Taxes ARE theft, you don't have the option to not pay them. What if I came to your house with a gun, and said.. "I need $3,000 from you, so I can refurbish your lawn, I noticed it was looking bad and this could drive down property values." Fearful of my gun, you give me the $3,000... a few days later, I come by and throw a few grass seeds out. Is that theft? You did gain a benefit, I did do what I said, but you didn't have any choice but to comply, I had a gun.
Most tax collectors don't carry guns (well, the USA might be an exception here- but that's another thread). If you live in Haiti or Zimbabwe, you might end up with seeds, but in any major advanced country, what you will get for your money is police, fire, ambulance protection, customs and border control, hospitals, schools, medical research, environmental protection, banking and financial regulation (well, sort of..), and a host of other services. Try handing all these out to the "free market", and see how much you will be paying, after profits and $30M CEO salaries have been costed in.
What portion of a nation's wealth an individual ends up with is as much a political and philosophical issue as it is an economic one. Unless one has lived their life on a desert island, then all they are today is an amalgam of the benefits they have received from society (education, medical care, use of roads, airports, and other infrastructure, advantages from previous research and development, and other benefits, the vast majority- even in the uber-right USA- publically funded), and their own efforts. Furthermore, even for the tenacious, the value of what they produce is also up for debate. Some of the most wealthy today "earned" their money in the financial sector, charging huge fees for dubious ventures, creating underhanded schemes such as sub-prime mortgages, or embezzling $30M salaries while crashing their companies.
Pragcap.com is a BLOG. Now, notice I didn't say it was a Marxist propagandist blog, but it is still a blog. This means it is not a credible source of information, it is someone's opinion. It may or may not be an opinion I agree with. That's fine, but it's really no different than my opinion or your opinion posted here. The most interesting thing at the link you posted, comes at the very end:
For details on how QE works, what its impact is and why the policy fails to generate positive economic effects please refer to my archived research.
So it sounds like, his opinion dovetails with my own.
If you had read a little further, Mr Boss, you would have seen that this article explores the issue from different viewpoints, and makes no simplistic black and white statements. It is a blog, but one you are free to compare to other informed opinion, and make rational decisions as to validity. This is called critical thinking, a habit not often seen on these pages.
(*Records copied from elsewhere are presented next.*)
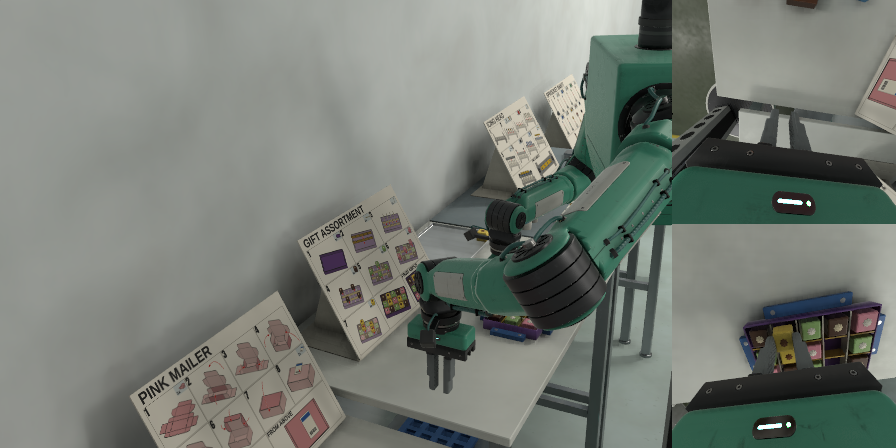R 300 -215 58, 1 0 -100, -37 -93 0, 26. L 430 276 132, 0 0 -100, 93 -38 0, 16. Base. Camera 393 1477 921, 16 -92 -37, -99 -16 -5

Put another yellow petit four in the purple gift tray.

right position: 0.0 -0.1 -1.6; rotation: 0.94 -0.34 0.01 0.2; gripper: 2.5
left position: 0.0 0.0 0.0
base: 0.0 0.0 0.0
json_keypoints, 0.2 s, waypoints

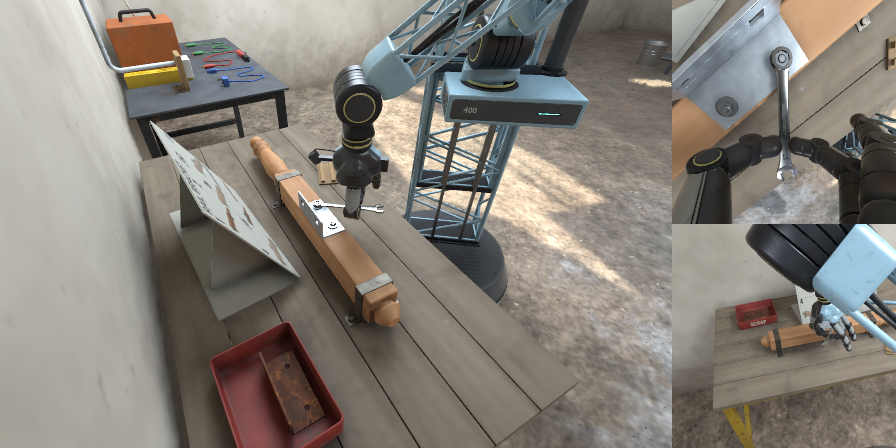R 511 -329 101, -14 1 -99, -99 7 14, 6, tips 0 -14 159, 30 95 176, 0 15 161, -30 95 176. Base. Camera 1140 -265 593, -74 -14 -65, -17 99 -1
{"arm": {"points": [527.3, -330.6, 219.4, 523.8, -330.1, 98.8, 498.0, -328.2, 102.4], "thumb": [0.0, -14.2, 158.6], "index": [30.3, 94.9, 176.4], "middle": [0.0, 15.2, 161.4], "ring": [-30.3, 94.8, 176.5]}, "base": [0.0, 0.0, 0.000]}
QE is the printing of currency with no backing, or as Williams calls it, Counterfeiting. Now we can do all kinds of gyrations to justify it and pretend that it's something else, but it's no different than if you and I set up printing presses in our basement and started printing currency for ourselves. What would happen if everyone did that? Soon, currency would have literally no value at all. It would be great at the start, because we'd have all this extra money, and be able to afford things we never could have afforded otherwise. If we were able to discipline ourselves and only print a little money each month, it may not affect the value of the dollar very much, but if everyone were doing it, eventually it couldn't help but to devalue the dollar. I mean, instead of giving us free health care, why couldn't Obama just give us free money printing presses, so we can print out the amount of money we need to live comfortably each month? Or, since we have a $15 trillion debt, why not just print up $15 trillion dollars and pay it off? I didn't read Collen Roche's opinion on why QE fails to generate positive economic effects, but I bet most of it, I already understand.
There are economists here that have explained these things to you, so I don't know what else might have an impact on you, if you still don't get it. Banks, and governments, "create" money all the time, and inflation and/devaluation of currency are not necessarily an consequence of this. This is certainly not the case today. Inflation is well within its modest target range, and the dollar is floating along quite well, and not dropping in relation to other currencies. These events should give you pause for thought.